Nvidia acquires Arm in $40 billion deal
In an open letter to employees, Nvidia CEO Jensen Huang confirmed the rumors that the company is indeed acquiring British based chip designer Arm. According to reports, the deal is worth $40 billion, making it the largest in the semiconductor industry.
Arm will function as a separate division within Nvidia and its HQ will remain in Cambridge, England. In addition, Arm will retain its neutral and open licensing model with its array of established partners.
However, we could finally see an Nvidia mobile chipset after years of absence, even though the initial focus will be on data centers and cloud solutions.
We are joining arms with Arm to create the leading computing company for the age of AI. AI is the most powerful technology force of our time. Learning from data, AI supercomputers can write software no human can. Amazingly, AI software can perceive its environment, infer the best plan, and act intelligently. This new form of software will expand computing to every corner of the globe. Someday, trillions of computers running AI will create a new internet — the internet-of-things — thousands of times bigger than today’s internet-of-people.
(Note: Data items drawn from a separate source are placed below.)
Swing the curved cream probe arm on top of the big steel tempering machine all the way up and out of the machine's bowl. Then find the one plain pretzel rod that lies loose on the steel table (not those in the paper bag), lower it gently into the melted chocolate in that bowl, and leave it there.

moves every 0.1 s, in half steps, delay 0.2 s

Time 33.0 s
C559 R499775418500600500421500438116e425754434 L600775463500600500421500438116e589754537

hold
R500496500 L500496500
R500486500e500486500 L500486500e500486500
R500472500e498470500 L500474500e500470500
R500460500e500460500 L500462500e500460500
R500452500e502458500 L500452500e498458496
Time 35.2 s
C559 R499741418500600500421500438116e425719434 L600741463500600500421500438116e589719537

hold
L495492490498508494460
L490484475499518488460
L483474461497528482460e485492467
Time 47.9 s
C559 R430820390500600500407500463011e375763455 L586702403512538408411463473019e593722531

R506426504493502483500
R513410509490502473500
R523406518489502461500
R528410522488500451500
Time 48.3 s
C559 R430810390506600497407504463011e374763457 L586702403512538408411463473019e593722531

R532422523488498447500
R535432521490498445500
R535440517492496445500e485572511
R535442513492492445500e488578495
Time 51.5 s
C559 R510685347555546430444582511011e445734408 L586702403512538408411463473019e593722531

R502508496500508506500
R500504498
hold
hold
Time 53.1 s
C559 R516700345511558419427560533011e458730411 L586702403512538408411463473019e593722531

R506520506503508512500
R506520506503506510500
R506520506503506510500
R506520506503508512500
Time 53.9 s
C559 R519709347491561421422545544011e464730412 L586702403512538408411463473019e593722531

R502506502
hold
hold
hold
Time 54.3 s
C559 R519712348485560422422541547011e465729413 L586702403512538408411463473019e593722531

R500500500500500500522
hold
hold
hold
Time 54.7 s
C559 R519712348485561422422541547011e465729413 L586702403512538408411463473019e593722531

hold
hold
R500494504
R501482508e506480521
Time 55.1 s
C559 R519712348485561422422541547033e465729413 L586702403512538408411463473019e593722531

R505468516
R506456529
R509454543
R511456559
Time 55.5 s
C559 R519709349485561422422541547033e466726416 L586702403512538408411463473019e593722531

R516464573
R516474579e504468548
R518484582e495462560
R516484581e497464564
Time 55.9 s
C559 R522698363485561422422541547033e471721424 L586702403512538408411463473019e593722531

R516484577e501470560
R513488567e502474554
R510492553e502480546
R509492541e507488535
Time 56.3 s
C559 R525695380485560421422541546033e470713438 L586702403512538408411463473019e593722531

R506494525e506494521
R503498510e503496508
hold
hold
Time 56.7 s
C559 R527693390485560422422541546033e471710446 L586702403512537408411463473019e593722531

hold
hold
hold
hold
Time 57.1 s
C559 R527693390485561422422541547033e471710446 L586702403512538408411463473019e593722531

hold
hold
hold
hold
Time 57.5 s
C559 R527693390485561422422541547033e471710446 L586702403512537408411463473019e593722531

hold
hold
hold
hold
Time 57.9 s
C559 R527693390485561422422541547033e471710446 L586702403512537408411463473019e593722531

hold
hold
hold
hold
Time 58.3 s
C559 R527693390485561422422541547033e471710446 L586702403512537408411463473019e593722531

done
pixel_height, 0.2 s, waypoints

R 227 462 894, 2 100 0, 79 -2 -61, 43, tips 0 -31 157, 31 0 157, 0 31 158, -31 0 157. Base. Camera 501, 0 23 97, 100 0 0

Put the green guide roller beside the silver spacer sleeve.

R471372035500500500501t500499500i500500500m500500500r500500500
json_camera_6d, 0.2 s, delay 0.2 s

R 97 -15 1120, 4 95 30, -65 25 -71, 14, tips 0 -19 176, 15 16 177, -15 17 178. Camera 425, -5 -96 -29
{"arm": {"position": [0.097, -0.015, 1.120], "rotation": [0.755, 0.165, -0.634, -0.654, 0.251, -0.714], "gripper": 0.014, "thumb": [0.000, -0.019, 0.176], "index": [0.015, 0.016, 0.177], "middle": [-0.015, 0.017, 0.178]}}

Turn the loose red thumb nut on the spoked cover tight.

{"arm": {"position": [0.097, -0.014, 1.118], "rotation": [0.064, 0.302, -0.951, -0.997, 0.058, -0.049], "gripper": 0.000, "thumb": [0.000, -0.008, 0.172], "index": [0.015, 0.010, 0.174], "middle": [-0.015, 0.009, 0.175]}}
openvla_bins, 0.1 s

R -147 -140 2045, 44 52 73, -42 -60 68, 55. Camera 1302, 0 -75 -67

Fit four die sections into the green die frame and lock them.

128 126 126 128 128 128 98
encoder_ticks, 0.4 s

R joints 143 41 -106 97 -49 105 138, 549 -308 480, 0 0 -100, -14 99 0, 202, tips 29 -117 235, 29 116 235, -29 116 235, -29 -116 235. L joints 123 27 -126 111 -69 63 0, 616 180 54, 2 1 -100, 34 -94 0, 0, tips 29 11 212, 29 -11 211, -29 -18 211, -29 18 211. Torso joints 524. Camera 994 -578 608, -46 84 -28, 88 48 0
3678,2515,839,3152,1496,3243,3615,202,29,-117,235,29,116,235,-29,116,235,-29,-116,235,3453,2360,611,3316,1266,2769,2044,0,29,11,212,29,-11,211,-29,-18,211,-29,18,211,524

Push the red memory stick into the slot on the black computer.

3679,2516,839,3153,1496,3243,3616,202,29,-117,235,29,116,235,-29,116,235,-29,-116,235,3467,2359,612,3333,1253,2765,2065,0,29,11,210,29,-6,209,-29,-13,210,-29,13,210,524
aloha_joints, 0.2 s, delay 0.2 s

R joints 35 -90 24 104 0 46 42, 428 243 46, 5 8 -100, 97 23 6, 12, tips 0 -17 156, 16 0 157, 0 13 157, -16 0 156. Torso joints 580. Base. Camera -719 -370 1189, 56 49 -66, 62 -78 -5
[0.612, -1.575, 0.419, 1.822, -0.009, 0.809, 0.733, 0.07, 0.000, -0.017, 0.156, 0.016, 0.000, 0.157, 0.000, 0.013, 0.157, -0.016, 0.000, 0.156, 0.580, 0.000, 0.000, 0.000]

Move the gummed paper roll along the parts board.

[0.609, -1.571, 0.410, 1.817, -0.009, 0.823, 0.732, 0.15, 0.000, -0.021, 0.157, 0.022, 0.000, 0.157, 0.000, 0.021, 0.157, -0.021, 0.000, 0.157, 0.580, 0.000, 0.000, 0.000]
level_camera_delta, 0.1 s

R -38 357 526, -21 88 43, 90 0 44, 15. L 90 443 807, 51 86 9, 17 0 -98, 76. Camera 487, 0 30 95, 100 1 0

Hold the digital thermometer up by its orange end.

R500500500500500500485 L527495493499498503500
Uniting NVIDIA’s AI computing with the vast reach of Arm’s CPU, we will engage the giant AI opportunity ahead and advance computing from the cloud, smartphones, PCs, self-driving cars, robotics, 5G, and IoT. - Jensen Huang
Arm is the most popular chip designer in the world and its SoC chips are licensed in virtually every modern smartphone. In addition its code and chip layouts power a diverse set of appliances and products spanning from home appliances to supercomputers.
Some regulatory hurdles could arise following the deal"s completion as Arm supplies chip designs to the likes of Qualcomm, AMD and Apple. Cupertino is notably moving to Arm-based processors in the coming months for its Mac computers and has declined to use Nvidia GPU solutions in the past years.